A mathematical model for calculation of the influence of ferromagnetic components in Vertical Displacement Events and stability simulations of tokamak plasmas

Abstract

Abstract Iron core transformer tokamaks have a distinct element, namely the iron core which can affect the plasma stability of the plasma. As a consequence of the high non-linear dependence of the magneto-hydrodynamic solutions on the iron permeability μ Fe in JET tokamak for example, Vertical Displacement Events (VDEs), equilibrium and stability calculations are more complicated and more time consuming than in air core transformer tokamaks. By considering the ferromagnetic components as a linear, isotropic and homogeneous media on subdomains, it is known that these media can be replaced by a homogeneous one (vacuum) and a surface-current density distribution i Fe(l) on the separation surfaces between subdomains, with l the curve taken along the curve separating two different magnetic media. For the case of geometry with rotational symmetry, this surface-current density distribution along a curve, in a meridian plane, is given by a Fredholm integral equation of second kind.
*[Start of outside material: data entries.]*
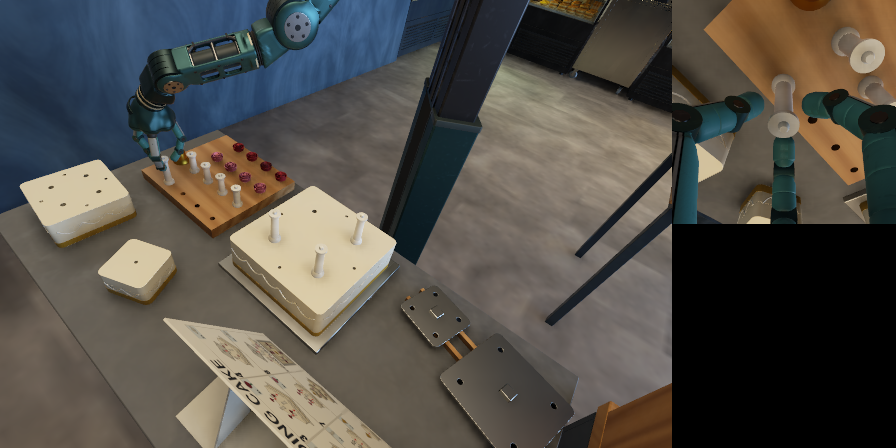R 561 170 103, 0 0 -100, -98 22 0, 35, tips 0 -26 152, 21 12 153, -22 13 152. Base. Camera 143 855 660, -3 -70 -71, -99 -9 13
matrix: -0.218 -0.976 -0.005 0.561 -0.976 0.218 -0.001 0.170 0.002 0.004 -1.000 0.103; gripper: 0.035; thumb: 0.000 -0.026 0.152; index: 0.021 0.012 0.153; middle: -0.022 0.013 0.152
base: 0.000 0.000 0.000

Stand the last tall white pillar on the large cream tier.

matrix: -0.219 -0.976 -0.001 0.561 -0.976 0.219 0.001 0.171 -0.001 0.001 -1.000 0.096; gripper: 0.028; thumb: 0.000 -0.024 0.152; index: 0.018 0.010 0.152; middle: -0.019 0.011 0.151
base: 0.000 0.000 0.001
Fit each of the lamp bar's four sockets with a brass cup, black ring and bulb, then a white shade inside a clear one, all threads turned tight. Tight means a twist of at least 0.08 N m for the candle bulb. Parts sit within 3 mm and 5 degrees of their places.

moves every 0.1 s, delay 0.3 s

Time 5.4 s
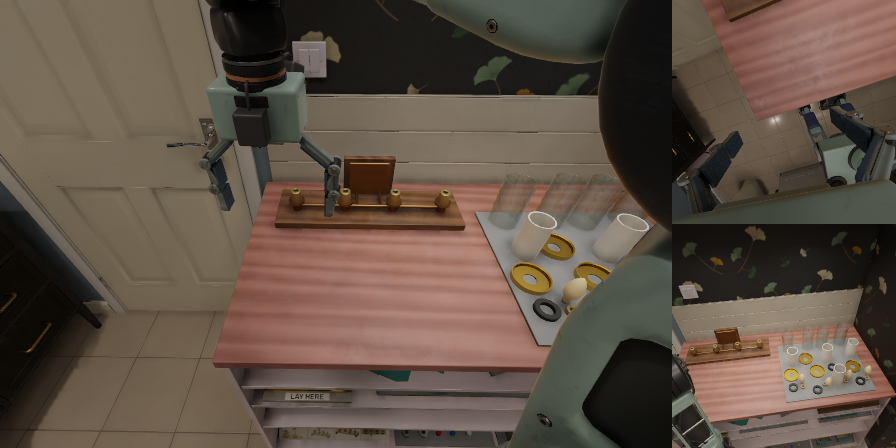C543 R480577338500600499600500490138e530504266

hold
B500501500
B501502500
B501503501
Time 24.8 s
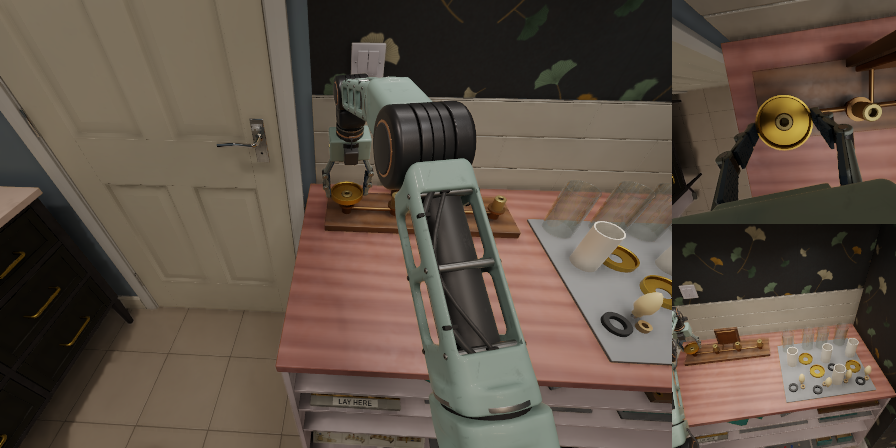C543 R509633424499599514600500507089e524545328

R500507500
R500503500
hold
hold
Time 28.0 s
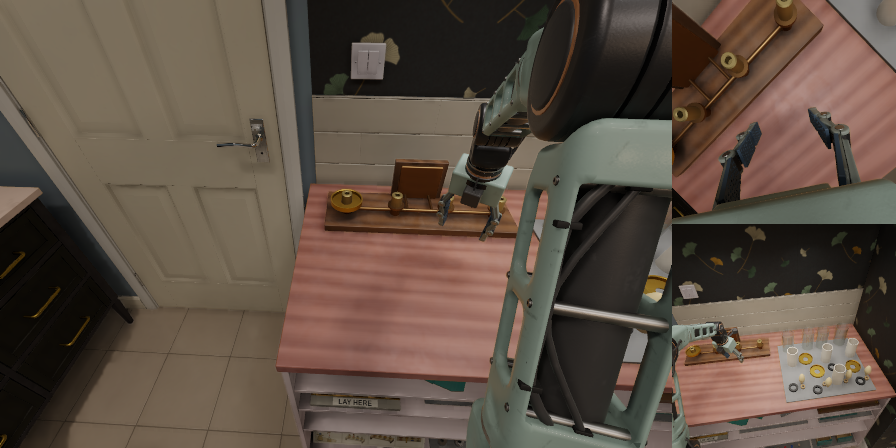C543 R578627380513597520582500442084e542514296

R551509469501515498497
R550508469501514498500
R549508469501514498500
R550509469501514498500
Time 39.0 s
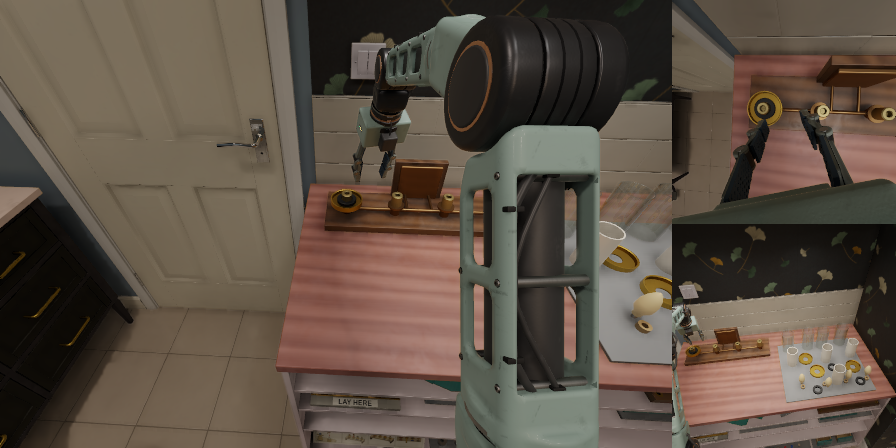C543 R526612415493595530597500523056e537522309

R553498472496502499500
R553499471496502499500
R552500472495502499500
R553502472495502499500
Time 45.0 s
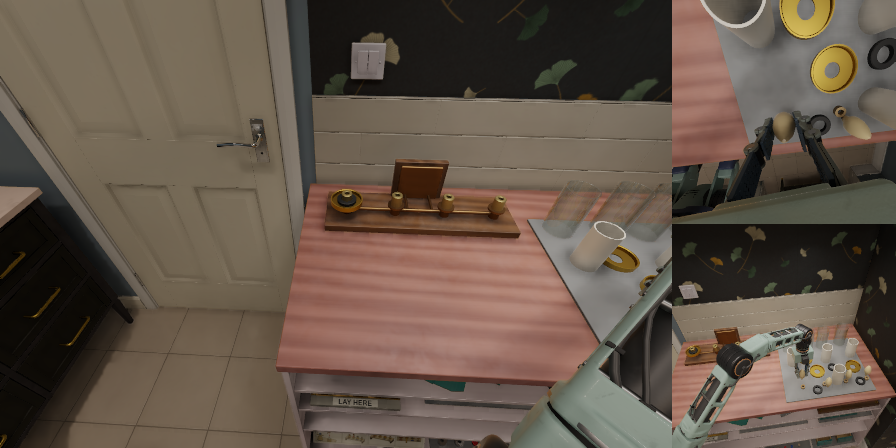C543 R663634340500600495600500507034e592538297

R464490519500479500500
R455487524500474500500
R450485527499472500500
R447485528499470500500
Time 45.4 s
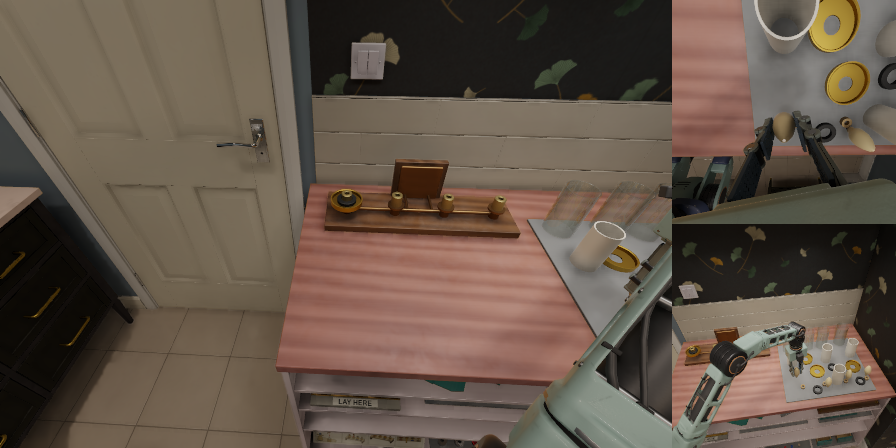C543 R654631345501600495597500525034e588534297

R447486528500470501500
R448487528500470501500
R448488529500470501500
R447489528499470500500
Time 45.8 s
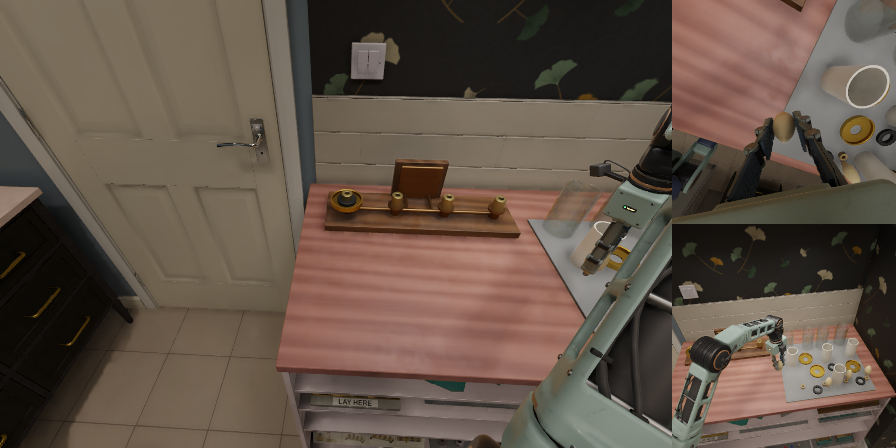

Practically, the advantage of this method is more obvious for the inverse formulation of the VDEs and stability problems by moving the non-linear term (due to the iron permeability μ Fe ) from the differential operator to the r.h.s. of the equations. In this paper, we are presenting how the influence of ferromagnetic components in the equations of the surface currents developed in the vessel structures during Wall Touching Kink Modes (WTKMs) can be taken into account and are reviewing the equations to be solved in order to simulate the influence of the ferromagnetic components in VDEs and equilibrium stability calculations. The numerical results of these simulations for a real JET tokamak structure and plasma parameters will be reported in a future paper.